None of this is intended as criticism of the SNP’s ambition. It just doesn’t look much like the nationalism that was at play when the Greeks sought independence from the Ottomans, or when the Czechs sought independence from Austria-Hungary – or, for that matter, when the Irish sought their own independence from the United Kingdom. It’s not even the way Flanders or Quebec talk – Flemish independence is a right-wing cause that is correlated with opposition to immigration, and advocates of sovereignty for Quebec voice a vigorous nationalism based on language (though not on ethnicity or race – it’s all about the francophonie).

That’s why, I think, it reads as “baffling” to some. In a multi-cultural age, nationalism makes sense as a response to collective oppression, which Scotland does not suffer from, and/or some sense of profound and unbridgeable difference, which Scotland does not really manifest. Nationalism as an ideal in itself, as a way for a people to establish itself as a force in the world, romantically actualizing their ethno-historical essence, frog-marching their people into modernity and/or purifying themselves of foreign influences – all elements of nationalism when it mattered for Germany, or Italy, or China, or Japan, or Egypt, or Israel – is more than slightly alarming to contemporary cosmopolitans. But on that score Scottish nationalism doesn’t look much like nationalism at all. And, okay, maybe it’s just more practical for New Zealand not to be governed from the other side of the world. But is Scotland really “necessary” or “inevitable” in that sense? Not really. So why vote yes? Isn’t it setting the requirements for divorce rather low?

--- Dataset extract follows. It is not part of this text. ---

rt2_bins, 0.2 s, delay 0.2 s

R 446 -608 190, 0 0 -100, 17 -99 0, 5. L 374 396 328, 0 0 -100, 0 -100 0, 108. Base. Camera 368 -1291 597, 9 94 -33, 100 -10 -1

Scotland has its own distinct history, customs, and so forth. But Scottish independence would still be more like independence for Alaska or Vermont than like independence for Kurdistan or Tibet. The “idea” of Scottish independence is the idea of smallness, along with the notion that any organized group can always plausibly pack up their marbles and leave a larger group that they don’t find congenial. It’s the idea, ultimately, that there’s nothing particularly sacred or special about the state; that the state is something any community – a more apropos word than “people” for a multi-cultural age – can choose to adopt or discard at will.

One can understand why people who are enamored of other, “bigger” ideas find that idea itself uncongenial.

As for me, I still think the key question is: if the goal is truly to maximize a community’s ability to govern itself, without inordinate sacrifice of goods like prosperity that matter to the ability of the individuals therein to live the lives they want, what’s the “optimal political unit” for such governance? Maybe it’s gotten smaller in the last 100 years on account of information technology, etc. Maybe it’s gotten bigger on account of the globalization of finance, etc. I’d like to see the evidence for both sides.

I don’t expect to see it before Thursday.